One of the biggest changes is an improvement to the similarity detection algorithm in Delta compression. Purely tracking the maximal fingerprint values per 1K of data and then doing a sum, which is commutative, was not good several cases. For example if a block is mostly zeroes the fingerprint for those will be minimal with respect to the few non-zero items. So zero commonality is lost in the process. In general higher byte values were being preferred. This is also the reason why using signed byte values in the Rabin-style fingerprint calculation was helping. The signed-ness was helping to normalize higher byte values but could not help in the zero case.

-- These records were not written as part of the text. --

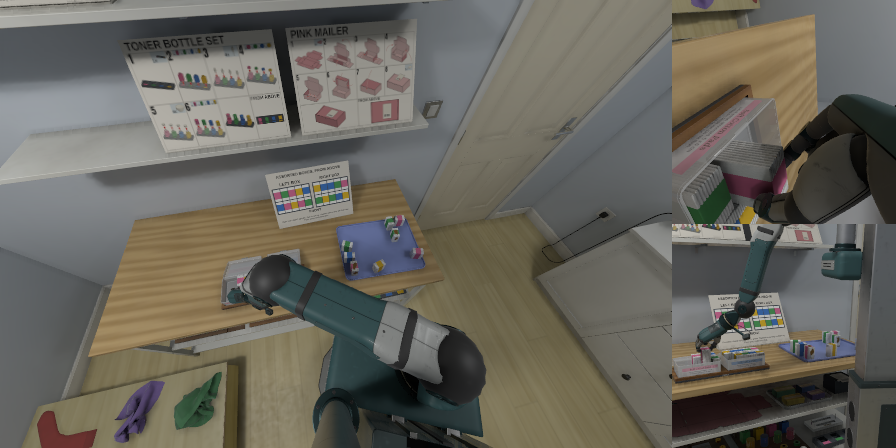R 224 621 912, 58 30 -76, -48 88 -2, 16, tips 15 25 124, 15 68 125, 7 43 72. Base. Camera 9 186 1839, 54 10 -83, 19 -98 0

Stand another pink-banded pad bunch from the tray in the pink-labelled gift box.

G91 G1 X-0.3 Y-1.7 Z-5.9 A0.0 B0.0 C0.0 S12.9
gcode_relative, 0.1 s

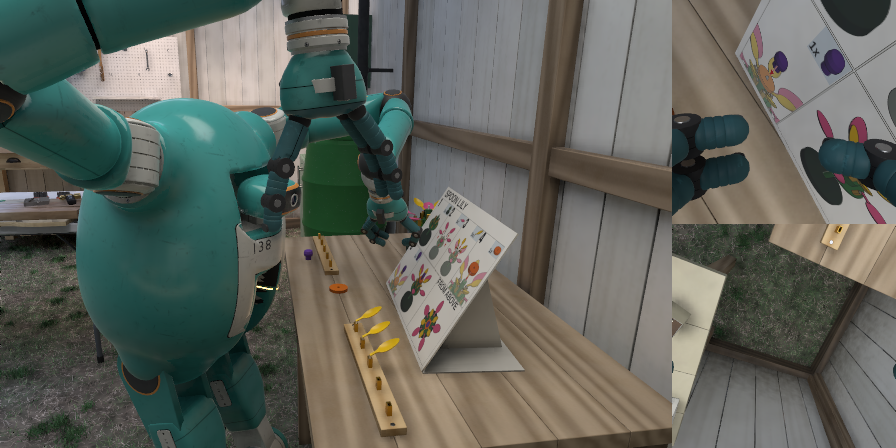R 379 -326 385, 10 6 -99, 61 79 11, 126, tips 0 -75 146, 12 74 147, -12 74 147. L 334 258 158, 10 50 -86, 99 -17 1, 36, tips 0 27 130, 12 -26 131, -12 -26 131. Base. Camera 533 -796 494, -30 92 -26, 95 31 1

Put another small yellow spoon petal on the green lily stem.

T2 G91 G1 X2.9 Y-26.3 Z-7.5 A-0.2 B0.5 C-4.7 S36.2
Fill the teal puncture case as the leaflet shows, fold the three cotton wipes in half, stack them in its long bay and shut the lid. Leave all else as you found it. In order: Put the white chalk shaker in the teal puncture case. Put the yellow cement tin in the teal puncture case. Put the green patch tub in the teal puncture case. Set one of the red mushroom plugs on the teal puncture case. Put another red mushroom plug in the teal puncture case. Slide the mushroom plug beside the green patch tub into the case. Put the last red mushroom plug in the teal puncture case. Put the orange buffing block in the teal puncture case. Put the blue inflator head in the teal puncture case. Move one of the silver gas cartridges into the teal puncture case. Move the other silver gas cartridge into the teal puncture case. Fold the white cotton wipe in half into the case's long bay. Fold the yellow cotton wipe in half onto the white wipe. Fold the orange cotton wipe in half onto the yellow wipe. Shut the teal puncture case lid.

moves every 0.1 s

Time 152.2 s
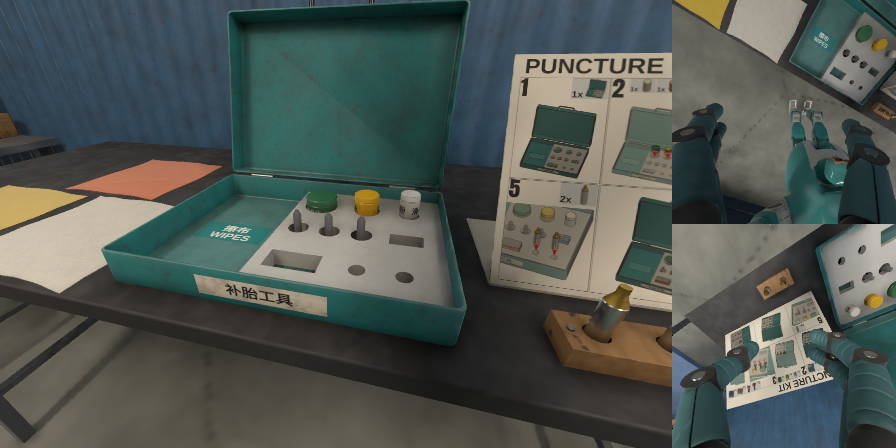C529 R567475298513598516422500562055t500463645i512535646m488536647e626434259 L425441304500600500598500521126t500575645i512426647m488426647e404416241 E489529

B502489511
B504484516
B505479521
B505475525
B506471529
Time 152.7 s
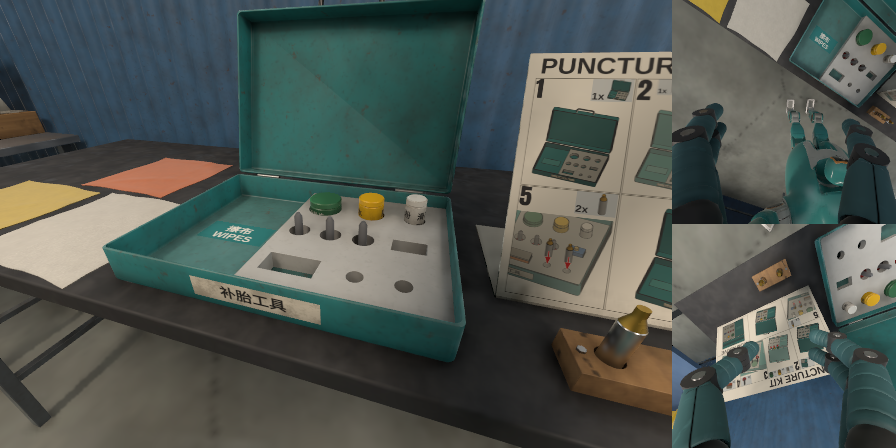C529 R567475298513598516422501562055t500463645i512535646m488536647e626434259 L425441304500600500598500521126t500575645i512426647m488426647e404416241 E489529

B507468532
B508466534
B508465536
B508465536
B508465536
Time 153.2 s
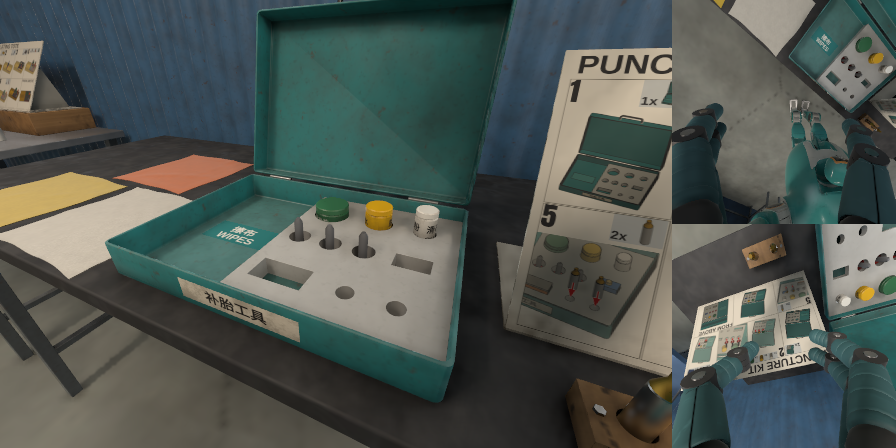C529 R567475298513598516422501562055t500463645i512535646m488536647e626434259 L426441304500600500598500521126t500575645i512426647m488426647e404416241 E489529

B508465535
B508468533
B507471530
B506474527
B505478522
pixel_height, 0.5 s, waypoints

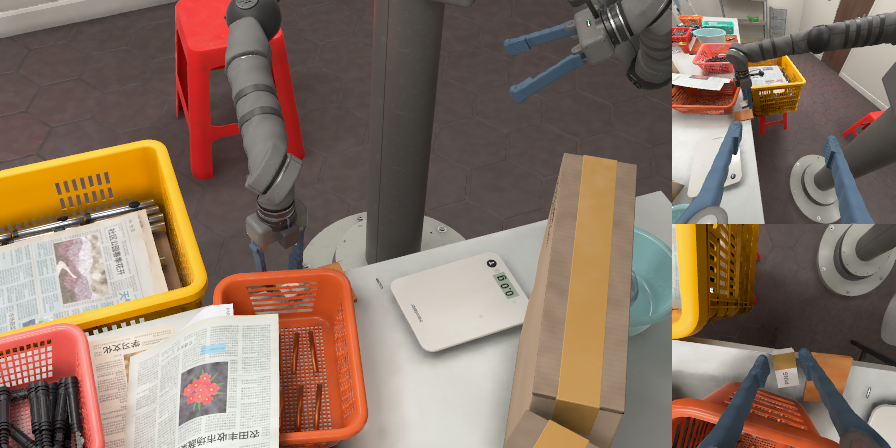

After some experimentation I figured a process to bias the fingerprint value with the occurrence counts. Essentially take the low-order X bits of the rolling fingerprint where X is the bits in the average block size. This goes into the lower 4 bytes of the 64-bit sketch value. The occurrence count goes into the upper 4 bytes. Using unsigned byte values now is required. In addition I am also computing the mean of the sketches and comparing that as well. This scheme can be further improved since the super-sketch is just a sum. Experimentally (Text, Binary data like WAV files, VM Images) I am seeing 7% – 11% false positives when the algorithm indicates 2 blocks are similar but after doing bsdiff the non-similar extra data is too much and the delta encoding is aborted resulting in wasted computation time. I have tried to use a second level hash of the sketches where I tried another Rabin fingerprint implementation but it did not work out well. So this is something I am still experimenting on.